Add `ALTER TABLE fonduri.afir_plati ADD COLUMN tip_fond text CHECK (tip_fond IN ('FEADR','FEGA'));`
Re-tag existing rows as `'FEADR'`. Importer writes both. Uniform downstream query.
Option B — **separate table `fonduri.fega_plati`**.
Different cardinality (5x rows), different measure code namespace; some
queries naturally separate. But duplicates the index/MV maintenance burden.
**Recommendation: Option A**. The schema is identical, the differences are
namespace-of-codes only. A single discriminator keeps things simple, fits
the existing `gin_trgm` name index, and lets the recipe code do
`WHERE tip_fond='FEGA'` cheaply (b-tree on tip_fond if needed).
**FEGA importer changes vs current FEADR script**:
1. Download → `unrar x` (already installed on satra now: `apt install unrar` was run).
2. New python normalizer `import-afir-historical-fega.py` — reads CSV not XLSX; column-name remapping; *no* RO-decimal swap.
3. Pass new `FUND=fega` flag → script writes `tip_fond='FEGA'` and uses CSV path.
4. **Cui column passthrough** — write directly into the existing `cui` column
when non-empty, with `cui_match_method='afir_self_reported'` and
`cui_match_score=1.0`. Skip fuzzy matcher for these.
**Volume budget**: 2.48M rows × 2 years = ~5M rows. Same staging table
works (TRUNCATE between runs). Postgres COPY @ ~100K rows/s → ~25s/year
for COPY, plus ~60s for INSERT. Total ~5 min per year.
### 2. Historical FEADR 2020/2021/2022 (BLOCKED on source)
Status: **not publicly available.**
Investigation outcome:
- AFIR `/date-deschise/` page shows only 2023+2024.
- `plati.afir.info` portal shows only 2023+2024.
- data.gov.ro CKAN has no `listaplati_<year>` resources.

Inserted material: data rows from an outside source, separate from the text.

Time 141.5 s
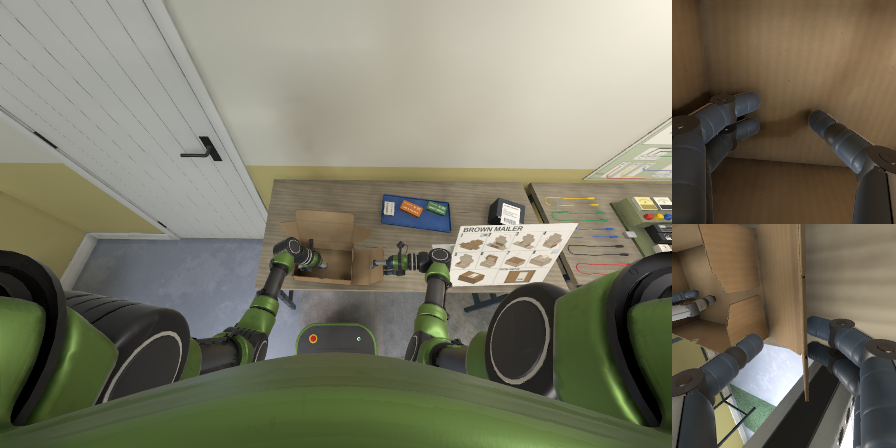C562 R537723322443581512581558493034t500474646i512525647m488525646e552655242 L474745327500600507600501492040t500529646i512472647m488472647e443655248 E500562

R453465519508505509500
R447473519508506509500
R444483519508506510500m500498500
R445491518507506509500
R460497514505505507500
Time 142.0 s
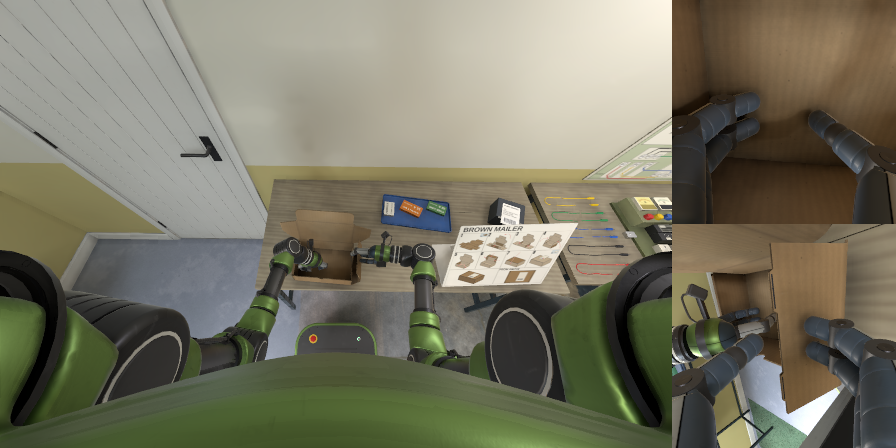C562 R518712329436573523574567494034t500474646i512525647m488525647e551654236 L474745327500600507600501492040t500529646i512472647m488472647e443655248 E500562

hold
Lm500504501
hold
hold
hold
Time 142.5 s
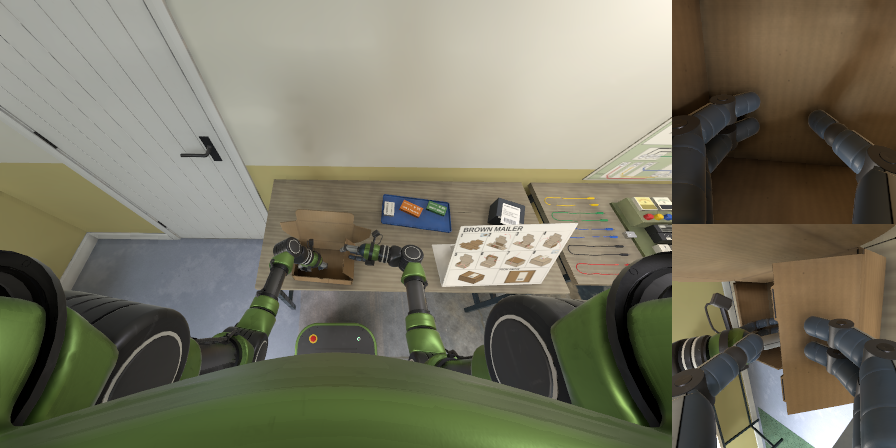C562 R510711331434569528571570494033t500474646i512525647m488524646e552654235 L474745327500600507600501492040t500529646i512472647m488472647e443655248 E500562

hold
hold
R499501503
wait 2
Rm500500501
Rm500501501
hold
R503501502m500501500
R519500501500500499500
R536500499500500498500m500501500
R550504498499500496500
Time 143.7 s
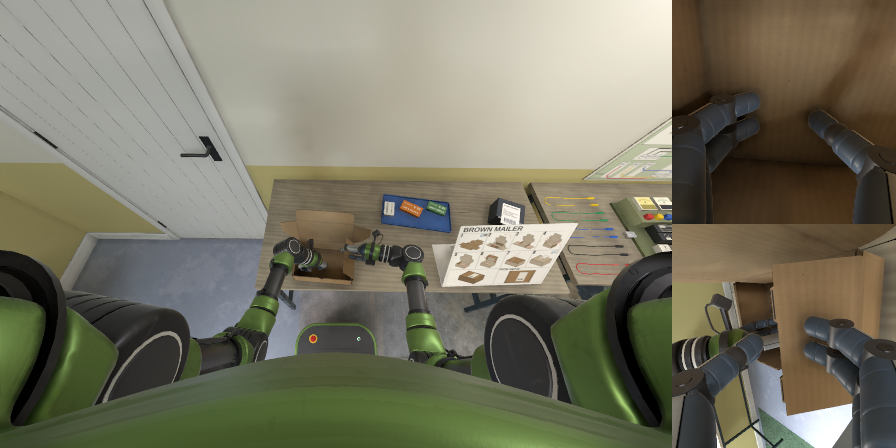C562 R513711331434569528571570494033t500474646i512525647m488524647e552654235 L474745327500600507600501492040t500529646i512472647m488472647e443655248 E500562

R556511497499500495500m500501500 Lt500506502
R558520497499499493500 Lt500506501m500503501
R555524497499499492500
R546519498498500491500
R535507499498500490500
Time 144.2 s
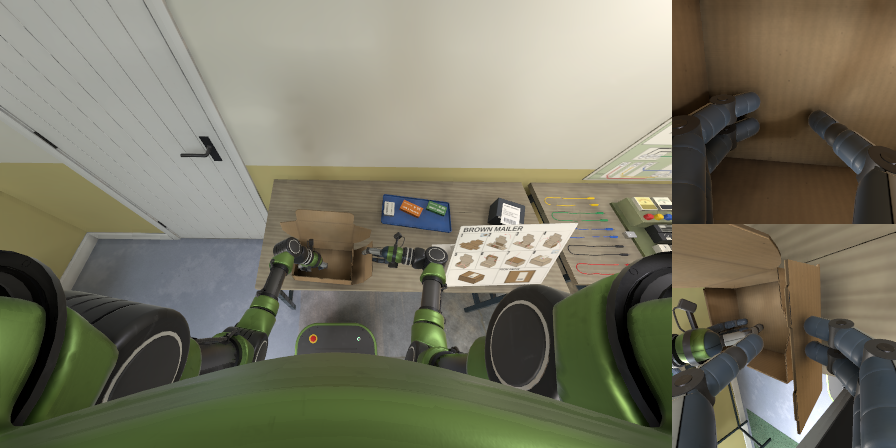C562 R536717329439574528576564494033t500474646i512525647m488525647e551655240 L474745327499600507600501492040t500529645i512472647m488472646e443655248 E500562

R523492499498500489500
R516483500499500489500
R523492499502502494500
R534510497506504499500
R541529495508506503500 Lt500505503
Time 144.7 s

**Options to unblock** (in order of cost):
1. **Email AFIR direct**`comunicare@afir.info` and request the historical
payment lists 2020-2022 under Law 544/2001 (FOIA equivalent). They are
legally obligated to provide. Expected: 2-4 week response.
2. **Wayback Machine archive** — check
`https://web.archive.org/web/2023*/afir.ro/rapoarte/beneficiari-de-fonduri-europene/date-deschise/`
for snapshots that still link to old XLSX files. URLs may still resolve
(AFIR media folder is content-addressed: `/media/<hash>/file.xlsx`).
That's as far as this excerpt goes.